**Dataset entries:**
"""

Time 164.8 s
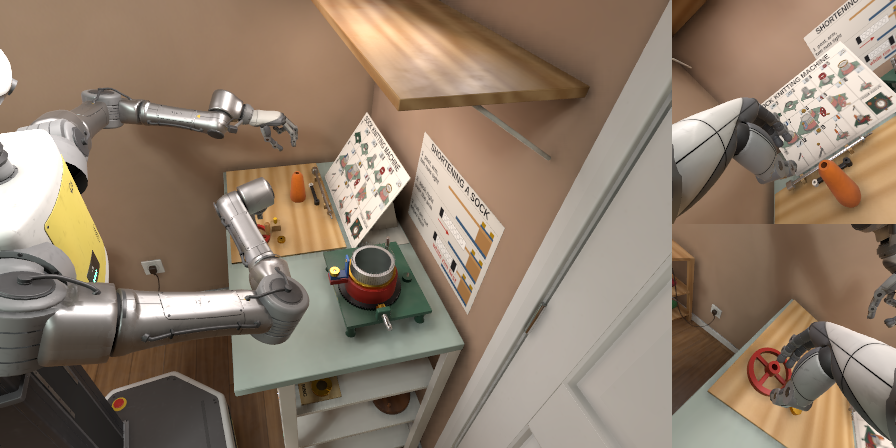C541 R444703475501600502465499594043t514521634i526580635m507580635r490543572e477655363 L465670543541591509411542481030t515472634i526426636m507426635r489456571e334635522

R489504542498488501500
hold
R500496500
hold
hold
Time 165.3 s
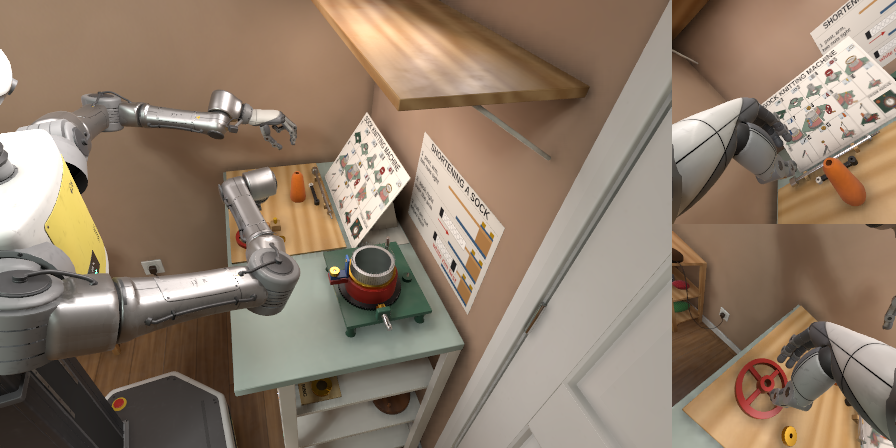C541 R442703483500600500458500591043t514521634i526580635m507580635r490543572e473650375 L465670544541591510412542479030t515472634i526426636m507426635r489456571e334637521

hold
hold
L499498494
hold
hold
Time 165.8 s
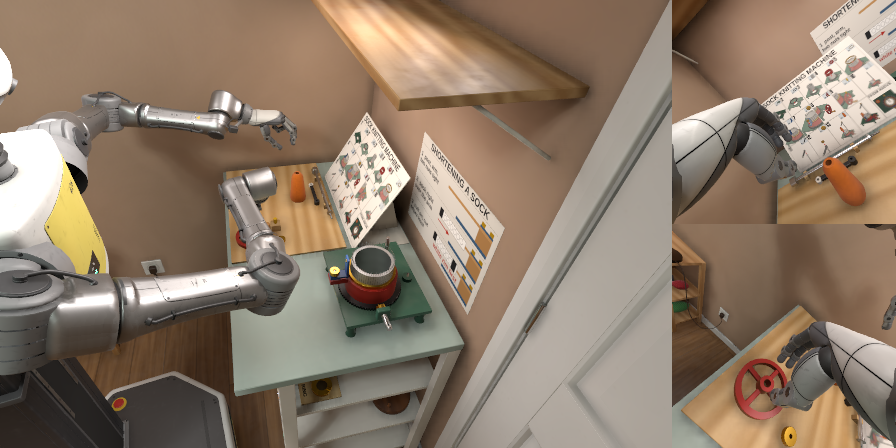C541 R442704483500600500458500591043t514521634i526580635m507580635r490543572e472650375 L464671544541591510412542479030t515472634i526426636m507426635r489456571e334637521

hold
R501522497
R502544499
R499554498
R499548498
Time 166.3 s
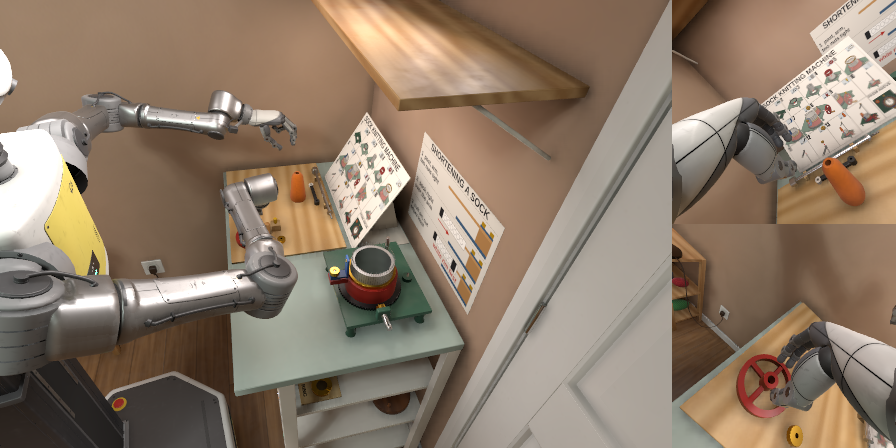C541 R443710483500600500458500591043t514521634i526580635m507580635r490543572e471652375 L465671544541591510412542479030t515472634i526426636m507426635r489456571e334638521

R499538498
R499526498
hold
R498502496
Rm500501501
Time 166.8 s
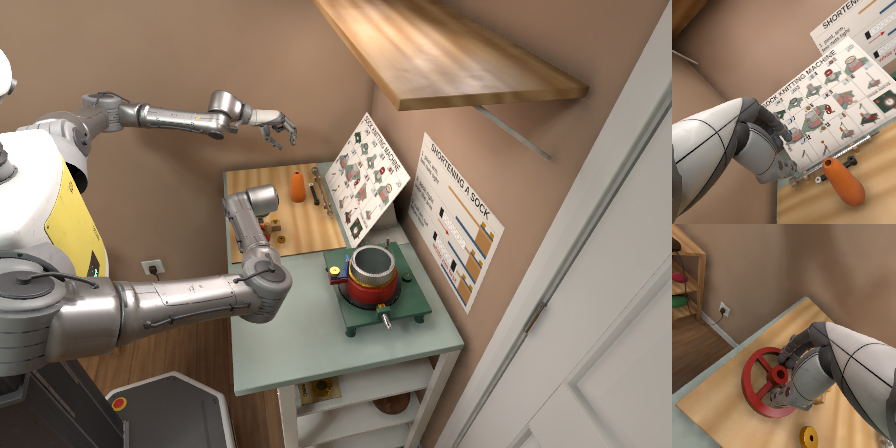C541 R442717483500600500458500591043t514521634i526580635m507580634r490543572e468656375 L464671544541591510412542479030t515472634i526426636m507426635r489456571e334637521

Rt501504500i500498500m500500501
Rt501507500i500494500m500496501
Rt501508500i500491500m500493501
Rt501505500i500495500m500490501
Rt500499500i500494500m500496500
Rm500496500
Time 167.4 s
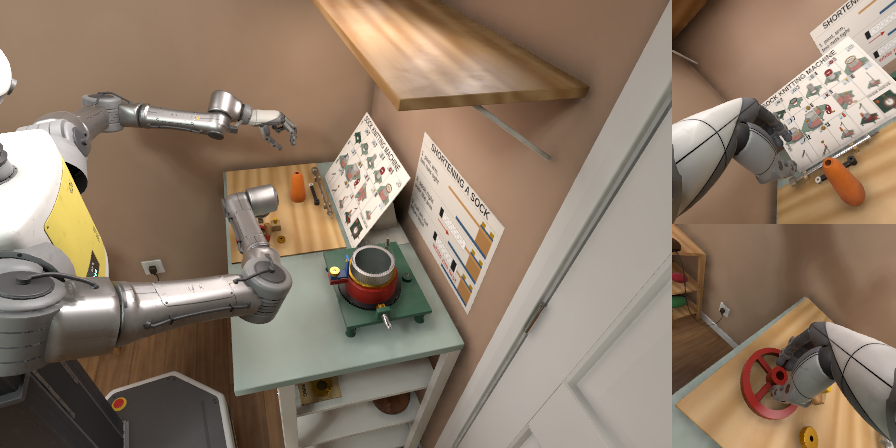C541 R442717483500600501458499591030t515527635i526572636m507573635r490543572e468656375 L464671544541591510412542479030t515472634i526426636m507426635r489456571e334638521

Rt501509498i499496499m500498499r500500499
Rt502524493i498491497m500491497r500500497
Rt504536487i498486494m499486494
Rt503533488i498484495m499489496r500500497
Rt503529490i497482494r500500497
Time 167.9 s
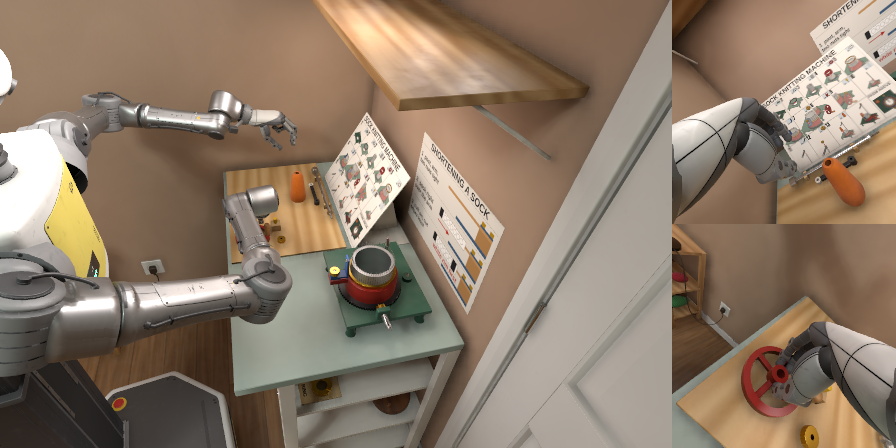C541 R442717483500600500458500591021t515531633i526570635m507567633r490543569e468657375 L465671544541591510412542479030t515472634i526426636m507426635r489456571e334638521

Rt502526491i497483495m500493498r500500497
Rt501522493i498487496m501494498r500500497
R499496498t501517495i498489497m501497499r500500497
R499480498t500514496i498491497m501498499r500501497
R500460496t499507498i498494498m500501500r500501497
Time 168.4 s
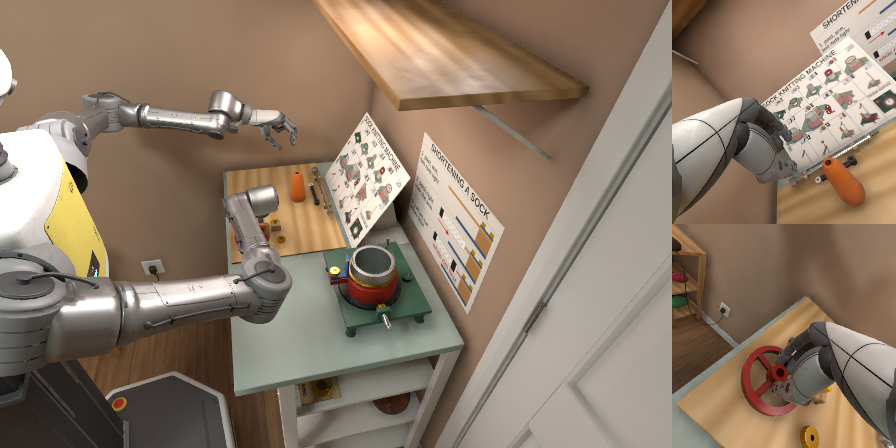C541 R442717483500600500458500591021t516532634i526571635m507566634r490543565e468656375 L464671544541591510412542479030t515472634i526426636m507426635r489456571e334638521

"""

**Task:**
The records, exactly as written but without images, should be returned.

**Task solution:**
Time 164.8 s
C541 R444703475501600502465499594043t514521634i526580635m507580635r490543572e477655363 L465670543541591509411542481030t515472634i526426636m507426635r489456571e334635522

R489504542498488501500
hold
R500496500
hold
hold
Time 165.3 s
C541 R442703483500600500458500591043t514521634i526580635m507580635r490543572e473650375 L465670544541591510412542479030t515472634i526426636m507426635r489456571e334637521

hold
hold
L499498494
hold
hold
Time 165.8 s
C541 R442704483500600500458500591043t514521634i526580635m507580635r490543572e472650375 L464671544541591510412542479030t515472634i526426636m507426635r489456571e334637521

hold
R501522497
R502544499
R499554498
R499548498
Time 166.3 s
C541 R443710483500600500458500591043t514521634i526580635m507580635r490543572e471652375 L465671544541591510412542479030t515472634i526426636m507426635r489456571e334638521

R499538498
R499526498
hold
R498502496
Rm500501501
Time 166.8 s
C541 R442717483500600500458500591043t514521634i526580635m507580634r490543572e468656375 L464671544541591510412542479030t515472634i526426636m507426635r489456571e334637521

Rt501504500i500498500m500500501
Rt501507500i500494500m500496501
Rt501508500i500491500m500493501
Rt501505500i500495500m500490501
Rt500499500i500494500m500496500
Rm500496500
Time 167.4 s
C541 R442717483500600501458499591030t515527635i526572636m507573635r490543572e468656375 L464671544541591510412542479030t515472634i526426636m507426635r489456571e334638521

Rt501509498i499496499m500498499r500500499
Rt502524493i498491497m500491497r500500497
Rt504536487i498486494m499486494
Rt503533488i498484495m499489496r500500497
Rt503529490i497482494r500500497
Time 167.9 s
C541 R442717483500600500458500591021t515531633i526570635m507567633r490543569e468657375 L465671544541591510412542479030t515472634i526426636m507426635r489456571e334638521

Rt502526491i497483495m500493498r500500497
Rt501522493i498487496m501494498r500500497
R499496498t501517495i498489497m501497499r500500497
R499480498t500514496i498491497m501498499r500501497
R500460496t499507498i498494498m500501500r500501497
Time 168.4 s
C541 R442717483500600500458500591021t516532634i526571635m507566634r490543565e468656375 L464671544541591510412542479030t515472634i526426636m507426635r489456571e334638521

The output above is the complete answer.